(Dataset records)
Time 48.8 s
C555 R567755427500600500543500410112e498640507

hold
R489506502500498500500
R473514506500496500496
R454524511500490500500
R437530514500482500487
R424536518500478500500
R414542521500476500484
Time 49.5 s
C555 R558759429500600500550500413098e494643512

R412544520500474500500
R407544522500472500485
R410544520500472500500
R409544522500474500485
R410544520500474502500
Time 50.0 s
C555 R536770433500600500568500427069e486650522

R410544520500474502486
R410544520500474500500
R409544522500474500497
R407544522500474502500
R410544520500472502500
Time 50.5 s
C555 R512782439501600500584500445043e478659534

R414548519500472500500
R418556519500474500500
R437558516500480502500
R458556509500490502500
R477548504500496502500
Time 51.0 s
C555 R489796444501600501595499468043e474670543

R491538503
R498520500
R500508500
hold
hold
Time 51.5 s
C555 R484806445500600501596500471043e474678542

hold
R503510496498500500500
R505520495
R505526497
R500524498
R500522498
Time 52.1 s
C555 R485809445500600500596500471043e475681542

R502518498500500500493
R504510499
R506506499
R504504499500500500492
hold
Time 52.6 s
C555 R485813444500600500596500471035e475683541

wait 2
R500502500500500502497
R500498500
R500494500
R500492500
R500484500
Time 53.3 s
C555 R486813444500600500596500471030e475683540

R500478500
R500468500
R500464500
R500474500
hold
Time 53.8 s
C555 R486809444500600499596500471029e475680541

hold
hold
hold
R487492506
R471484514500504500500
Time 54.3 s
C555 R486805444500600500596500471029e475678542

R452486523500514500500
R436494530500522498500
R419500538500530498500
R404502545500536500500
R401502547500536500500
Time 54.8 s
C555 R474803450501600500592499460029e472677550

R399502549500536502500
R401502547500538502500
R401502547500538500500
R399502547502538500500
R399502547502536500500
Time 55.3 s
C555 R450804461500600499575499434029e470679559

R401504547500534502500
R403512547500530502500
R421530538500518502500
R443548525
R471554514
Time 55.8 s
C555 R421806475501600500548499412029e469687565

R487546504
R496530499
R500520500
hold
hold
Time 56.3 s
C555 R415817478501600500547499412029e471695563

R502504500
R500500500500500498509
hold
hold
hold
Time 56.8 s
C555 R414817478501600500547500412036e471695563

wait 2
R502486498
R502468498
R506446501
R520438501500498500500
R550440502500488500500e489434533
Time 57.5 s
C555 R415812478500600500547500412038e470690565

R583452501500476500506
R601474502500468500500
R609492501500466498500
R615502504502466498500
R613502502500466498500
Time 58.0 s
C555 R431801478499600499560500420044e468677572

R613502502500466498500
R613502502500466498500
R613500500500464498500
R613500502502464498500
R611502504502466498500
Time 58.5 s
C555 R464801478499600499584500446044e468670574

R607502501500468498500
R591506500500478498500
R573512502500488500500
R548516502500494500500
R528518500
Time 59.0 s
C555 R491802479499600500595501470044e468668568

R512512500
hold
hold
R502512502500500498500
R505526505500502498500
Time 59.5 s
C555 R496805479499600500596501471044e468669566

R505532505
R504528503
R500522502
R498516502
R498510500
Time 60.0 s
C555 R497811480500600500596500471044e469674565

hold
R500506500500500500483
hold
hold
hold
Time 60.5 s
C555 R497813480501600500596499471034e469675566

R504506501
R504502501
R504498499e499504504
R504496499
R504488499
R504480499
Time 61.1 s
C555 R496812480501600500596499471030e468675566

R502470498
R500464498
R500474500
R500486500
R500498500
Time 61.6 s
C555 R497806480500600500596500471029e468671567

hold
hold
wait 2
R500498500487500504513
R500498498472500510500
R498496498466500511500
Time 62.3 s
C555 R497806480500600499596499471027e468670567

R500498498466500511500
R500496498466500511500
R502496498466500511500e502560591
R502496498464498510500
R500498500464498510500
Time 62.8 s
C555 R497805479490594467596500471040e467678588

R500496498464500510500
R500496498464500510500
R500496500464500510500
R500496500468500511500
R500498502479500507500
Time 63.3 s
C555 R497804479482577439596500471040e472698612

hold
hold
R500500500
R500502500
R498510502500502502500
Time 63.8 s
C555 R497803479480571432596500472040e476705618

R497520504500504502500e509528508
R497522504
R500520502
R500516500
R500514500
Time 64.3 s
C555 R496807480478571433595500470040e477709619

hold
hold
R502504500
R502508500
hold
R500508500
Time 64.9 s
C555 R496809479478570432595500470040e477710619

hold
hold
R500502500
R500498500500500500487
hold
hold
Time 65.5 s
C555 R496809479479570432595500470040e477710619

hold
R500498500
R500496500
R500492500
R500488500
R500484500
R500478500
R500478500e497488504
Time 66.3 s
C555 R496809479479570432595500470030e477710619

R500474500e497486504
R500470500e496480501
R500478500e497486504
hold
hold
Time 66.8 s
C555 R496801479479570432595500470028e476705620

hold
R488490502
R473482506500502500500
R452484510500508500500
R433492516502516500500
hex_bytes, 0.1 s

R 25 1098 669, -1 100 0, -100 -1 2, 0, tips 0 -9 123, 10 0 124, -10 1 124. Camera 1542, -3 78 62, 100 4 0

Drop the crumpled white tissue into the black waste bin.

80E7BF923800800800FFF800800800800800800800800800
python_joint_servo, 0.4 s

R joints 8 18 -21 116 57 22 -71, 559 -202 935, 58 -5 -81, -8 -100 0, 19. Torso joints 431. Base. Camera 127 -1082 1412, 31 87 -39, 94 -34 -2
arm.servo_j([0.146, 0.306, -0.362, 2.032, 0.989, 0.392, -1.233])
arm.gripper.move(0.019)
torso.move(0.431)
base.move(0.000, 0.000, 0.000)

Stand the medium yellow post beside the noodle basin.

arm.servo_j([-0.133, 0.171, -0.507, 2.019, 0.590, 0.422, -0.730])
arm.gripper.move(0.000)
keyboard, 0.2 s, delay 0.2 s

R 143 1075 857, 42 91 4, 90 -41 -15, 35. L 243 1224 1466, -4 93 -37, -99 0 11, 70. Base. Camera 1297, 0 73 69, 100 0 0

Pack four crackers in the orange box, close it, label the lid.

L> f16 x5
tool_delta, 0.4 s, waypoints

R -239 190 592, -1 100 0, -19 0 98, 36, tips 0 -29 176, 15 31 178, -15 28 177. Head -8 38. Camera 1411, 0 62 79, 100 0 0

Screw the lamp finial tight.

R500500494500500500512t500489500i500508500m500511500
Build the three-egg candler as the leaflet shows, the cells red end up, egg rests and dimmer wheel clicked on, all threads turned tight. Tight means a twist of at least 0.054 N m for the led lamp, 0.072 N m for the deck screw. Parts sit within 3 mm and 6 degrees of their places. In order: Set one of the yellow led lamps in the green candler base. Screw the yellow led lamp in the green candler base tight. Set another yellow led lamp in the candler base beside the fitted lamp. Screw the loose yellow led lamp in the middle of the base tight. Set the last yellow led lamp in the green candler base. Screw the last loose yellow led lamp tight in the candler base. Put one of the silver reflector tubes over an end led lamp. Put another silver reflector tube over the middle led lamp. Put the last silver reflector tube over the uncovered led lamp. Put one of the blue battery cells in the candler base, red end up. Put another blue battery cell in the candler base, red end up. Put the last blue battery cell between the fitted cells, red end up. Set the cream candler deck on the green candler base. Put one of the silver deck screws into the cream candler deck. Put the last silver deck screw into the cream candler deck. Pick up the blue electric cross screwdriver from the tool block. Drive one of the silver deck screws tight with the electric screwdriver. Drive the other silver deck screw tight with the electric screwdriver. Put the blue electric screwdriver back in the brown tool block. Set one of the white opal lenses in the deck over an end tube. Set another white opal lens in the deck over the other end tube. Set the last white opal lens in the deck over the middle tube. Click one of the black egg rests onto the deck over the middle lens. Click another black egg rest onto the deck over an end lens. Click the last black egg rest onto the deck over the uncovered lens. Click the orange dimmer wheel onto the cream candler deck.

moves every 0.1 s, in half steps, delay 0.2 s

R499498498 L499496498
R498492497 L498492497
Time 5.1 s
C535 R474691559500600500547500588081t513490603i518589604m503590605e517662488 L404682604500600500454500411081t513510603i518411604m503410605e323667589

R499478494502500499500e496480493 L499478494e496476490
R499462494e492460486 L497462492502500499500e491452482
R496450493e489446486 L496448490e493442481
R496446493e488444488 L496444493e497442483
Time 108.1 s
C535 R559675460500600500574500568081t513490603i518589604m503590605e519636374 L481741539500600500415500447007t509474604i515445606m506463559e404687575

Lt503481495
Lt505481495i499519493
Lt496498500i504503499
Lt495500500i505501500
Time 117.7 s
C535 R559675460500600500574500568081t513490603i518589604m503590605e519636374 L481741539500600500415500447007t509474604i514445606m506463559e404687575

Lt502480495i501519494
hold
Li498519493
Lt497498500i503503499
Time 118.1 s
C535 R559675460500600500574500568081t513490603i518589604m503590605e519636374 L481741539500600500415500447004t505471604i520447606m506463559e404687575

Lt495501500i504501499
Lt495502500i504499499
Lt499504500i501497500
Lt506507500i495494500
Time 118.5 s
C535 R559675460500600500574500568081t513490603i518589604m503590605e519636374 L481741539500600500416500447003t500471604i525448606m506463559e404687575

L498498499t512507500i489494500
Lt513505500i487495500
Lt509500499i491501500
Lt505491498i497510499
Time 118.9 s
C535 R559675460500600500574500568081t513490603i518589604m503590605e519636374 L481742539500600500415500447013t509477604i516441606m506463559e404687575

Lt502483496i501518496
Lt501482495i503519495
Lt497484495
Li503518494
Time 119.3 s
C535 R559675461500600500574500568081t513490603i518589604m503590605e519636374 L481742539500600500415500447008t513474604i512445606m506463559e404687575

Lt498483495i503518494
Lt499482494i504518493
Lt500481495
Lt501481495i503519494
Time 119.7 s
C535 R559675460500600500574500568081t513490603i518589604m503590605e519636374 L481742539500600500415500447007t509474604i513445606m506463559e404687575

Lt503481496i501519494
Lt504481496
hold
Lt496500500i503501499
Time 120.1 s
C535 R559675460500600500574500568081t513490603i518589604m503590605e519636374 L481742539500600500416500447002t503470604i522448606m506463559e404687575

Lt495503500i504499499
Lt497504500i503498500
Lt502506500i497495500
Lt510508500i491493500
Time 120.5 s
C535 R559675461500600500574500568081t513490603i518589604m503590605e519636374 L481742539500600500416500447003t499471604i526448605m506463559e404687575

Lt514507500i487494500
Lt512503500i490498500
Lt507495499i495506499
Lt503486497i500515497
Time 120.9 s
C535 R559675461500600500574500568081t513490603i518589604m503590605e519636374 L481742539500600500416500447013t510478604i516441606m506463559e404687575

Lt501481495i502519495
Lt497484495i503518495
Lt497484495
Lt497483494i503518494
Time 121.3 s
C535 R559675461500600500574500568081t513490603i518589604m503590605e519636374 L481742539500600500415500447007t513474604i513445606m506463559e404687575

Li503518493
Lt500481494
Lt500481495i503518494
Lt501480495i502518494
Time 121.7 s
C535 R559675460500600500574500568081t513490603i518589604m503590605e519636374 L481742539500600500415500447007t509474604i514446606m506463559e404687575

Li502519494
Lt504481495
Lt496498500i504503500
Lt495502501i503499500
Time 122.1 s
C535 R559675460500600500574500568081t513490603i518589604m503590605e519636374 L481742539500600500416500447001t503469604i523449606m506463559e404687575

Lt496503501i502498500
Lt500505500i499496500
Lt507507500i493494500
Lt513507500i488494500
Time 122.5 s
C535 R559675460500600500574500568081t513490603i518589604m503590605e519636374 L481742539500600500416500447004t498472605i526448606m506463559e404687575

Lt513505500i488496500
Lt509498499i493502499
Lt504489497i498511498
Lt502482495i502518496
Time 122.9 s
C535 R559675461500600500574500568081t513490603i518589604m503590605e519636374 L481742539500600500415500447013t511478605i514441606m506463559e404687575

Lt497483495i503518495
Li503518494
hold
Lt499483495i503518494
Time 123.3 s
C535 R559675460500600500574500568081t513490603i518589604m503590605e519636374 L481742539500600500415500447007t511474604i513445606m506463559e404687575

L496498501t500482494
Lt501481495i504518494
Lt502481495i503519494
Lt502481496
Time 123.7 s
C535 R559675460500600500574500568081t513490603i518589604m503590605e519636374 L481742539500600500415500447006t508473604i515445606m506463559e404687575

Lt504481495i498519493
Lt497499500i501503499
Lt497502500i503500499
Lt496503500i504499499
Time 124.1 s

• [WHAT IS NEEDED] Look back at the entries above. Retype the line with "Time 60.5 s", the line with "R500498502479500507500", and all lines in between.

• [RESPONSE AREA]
Time 60.5 s
C555 R497813480501600500596499471034e469675566

R504506501
R504502501
R504498499e499504504
R504496499
R504488499
R504480499
Time 61.1 s
C555 R496812480501600500596499471030e468675566

R502470498
R500464498
R500474500
R500486500
R500498500
Time 61.6 s
C555 R497806480500600500596500471029e468671567

hold
hold
wait 2
R500498500487500504513
R500498498472500510500
R498496498466500511500
Time 62.3 s
C555 R497806480500600499596499471027e468670567

R500498498466500511500
R500496498466500511500
R502496498466500511500e502560591
R502496498464498510500
R500498500464498510500
Time 62.8 s
C555 R497805479490594467596500471040e467678588

R500496498464500510500
R500496498464500510500
R500496500464500510500
R500496500468500511500
R500498502479500507500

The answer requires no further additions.